Terrain Generation by Hand
This article originally appeared in the July/August 2020 issue.
Although there are many programs out there for terrain generation, most of which can superimpose any sort of grid over the terrain, or which allow the terrain to be imported into a program which does, there’s still occasionally a place and/or need for manual terrain generation. Andrew Morris has provided two methods (the names are his) that give reasonable results while requiring only pencil, paper, and a few dice.
Method 1: “Fractal”
|0||Mixed Land and Water|
Define the different land forms you wish to use and distinguish on the map. Mr Morris defined seven, based on altitude (table, right), but you may define more or fewer, and based on other factors (e.g., vegetation or biomes).
Apply the following algorithm:
- Take a triangle, and assign one of the landforms to each corner.
- For each side:
- Take the average A of the values of the two landforms
- Roll a die
1D Integer Fraction 1 -1 -1.5 2 -1 -0.5 3 0 -0.5 4 0 +0.5 5 +1 +0.5 6 +1 +1.5
- if A is an integer, look up the die roll in column 1 [1D] of the table, and take the value from column 2 [Integer]
- if A is not a whole number, look up the die roll in column 1 [1D], and take the value from column 3 [Fraction]
- Add the number from the indicated column to the value of A
- Assign this result to the midpoint of the line.
- Add new lines connecting the midpoints whose values you just determined. This will create four new triangles nested in the original one.
- Repeat steps 2. and 3. until you have reached the desired granularity for the map.
This is not statistically balanced, but it is fine for generating Traveller-style hex maps.
Three iterations will get to Traveller icosahedral world-map resolution for a bit more than one triangle. Note that this method gives the centers of the hexes. For non-triangular areas, divide the area into triangles and use this method for each triangle, remembering to preserve the already-generated edges of each triangle.
Let’s generate a section of a continent through three iterations. We’ll use Andrew’s terrains from the beginning of this article. Arbitrarily, we’ll start with the top of the triangle being “Hills” (3), the lower left corner being “Rolling Plains” (2), and the lower right being “Shallow Ocean” (-1).
Iteration 1: (Note: we will calculate averages and add rolls from left to right, and top to bottom.) The midpoints of the three sides of the triangles are the hexagons marked with stars. The averages are 2.5 (3+2÷2), 1 (3-1÷2), and 0.5 (2-1÷2). We roll 2, 5, and 6, so we add –0.5, +1, and +1.5, giving 2, 2, and 2 (coincidentally). Our “map” is now as shown, with the next spaces to be calculated marked by stars.

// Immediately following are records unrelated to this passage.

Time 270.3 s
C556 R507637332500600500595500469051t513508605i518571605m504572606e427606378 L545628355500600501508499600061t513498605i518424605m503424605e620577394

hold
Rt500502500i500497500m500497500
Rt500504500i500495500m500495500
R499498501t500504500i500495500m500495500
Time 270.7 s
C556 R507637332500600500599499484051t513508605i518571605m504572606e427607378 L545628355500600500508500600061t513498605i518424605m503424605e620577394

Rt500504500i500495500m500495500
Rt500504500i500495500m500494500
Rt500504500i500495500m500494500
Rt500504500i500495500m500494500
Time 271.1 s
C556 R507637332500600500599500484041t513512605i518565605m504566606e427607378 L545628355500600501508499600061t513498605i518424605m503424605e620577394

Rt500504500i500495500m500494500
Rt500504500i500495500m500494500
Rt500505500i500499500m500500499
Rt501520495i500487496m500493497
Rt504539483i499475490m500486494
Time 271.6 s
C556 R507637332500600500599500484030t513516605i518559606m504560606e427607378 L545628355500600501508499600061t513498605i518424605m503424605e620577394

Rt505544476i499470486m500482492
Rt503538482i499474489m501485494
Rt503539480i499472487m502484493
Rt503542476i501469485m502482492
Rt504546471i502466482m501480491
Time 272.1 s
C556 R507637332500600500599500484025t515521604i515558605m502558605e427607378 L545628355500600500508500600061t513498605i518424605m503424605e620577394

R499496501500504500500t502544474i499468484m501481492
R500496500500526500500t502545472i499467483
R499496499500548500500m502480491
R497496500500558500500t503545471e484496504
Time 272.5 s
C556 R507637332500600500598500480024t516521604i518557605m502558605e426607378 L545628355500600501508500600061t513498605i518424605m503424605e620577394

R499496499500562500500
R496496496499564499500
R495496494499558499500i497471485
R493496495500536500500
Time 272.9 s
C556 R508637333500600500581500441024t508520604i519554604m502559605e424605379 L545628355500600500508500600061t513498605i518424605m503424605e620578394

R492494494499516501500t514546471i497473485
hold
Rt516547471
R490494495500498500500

Iteration 2: Each iteration will be dealing with three times the number of spaces as the previous one. Again, working left-to-right and top to bottom, the averages are (I won’t include the computations) 2.5, 2.5, 2, 2, 2, 2, 0.5, 2, 0.5. We roll 5, 6, 2, 4, 6, 4, 5, 2, and 1, making the increments +0.5, +1.5, -1, 0,+1, 0, +0.5, -1, -1.5, and the grid fills in as follows:
Iteration 3: All of the remaining spaces will be filled in, using the same procedure. The final result:
The result isn’t unreasonable for “real” land, and you can color it in or add detail:
Here, I’ve just done some simple coloring: dark blue for –1 (shallow ocean), light blue for 0 (mixed land and water), dark green for 1 (plains), light green for 2 (rolling plains), orange for 3 (hills), and grey for 4 (mountains). If you wanted, you could perhaps draw coastlines and islands in the light blue areas, or even run the process through a few more iterations and develop more detailed transitions, which might also give you an idea of ridge lines, river valleys, and so on. Don’t feel obligated to stick with the example range of terrains, either; you can add more, or use completely different criteria for different kinds of maps (for example, population density).
Method 2: “Islands”
This is not so well developed but seems robust enough. It is great if you like rivers, since every downward slope inevitably leads to the sea.
Start with any kind of mesh—it doesn’t even have to be a “regular” shape. Then, apply the following algorithm:
- Assign negative heights to the outermost points on the mesh.
- Start with the point with lowest height (H) that has at least one adjacent point with no height assigned and work your way up.
- For each neighboring point with no height assigned, roll a random increment i, and assign the point a height of H+i.
- When all of the points adjacent to the chosen point have been assigned heights, repeat the process, choosing the point with lowest height H and unassigned neighbors. Note that the random increment i cannot be negative, but zero is an acceptable value.
The rate at which the land rises is slower than you might expect because the gradient is always taken from the lowest point.
A bit of experimentation showed that an example with reasonably illustrative results would be unreasonably complex to show in this article, so no example for this algorithm will be provided.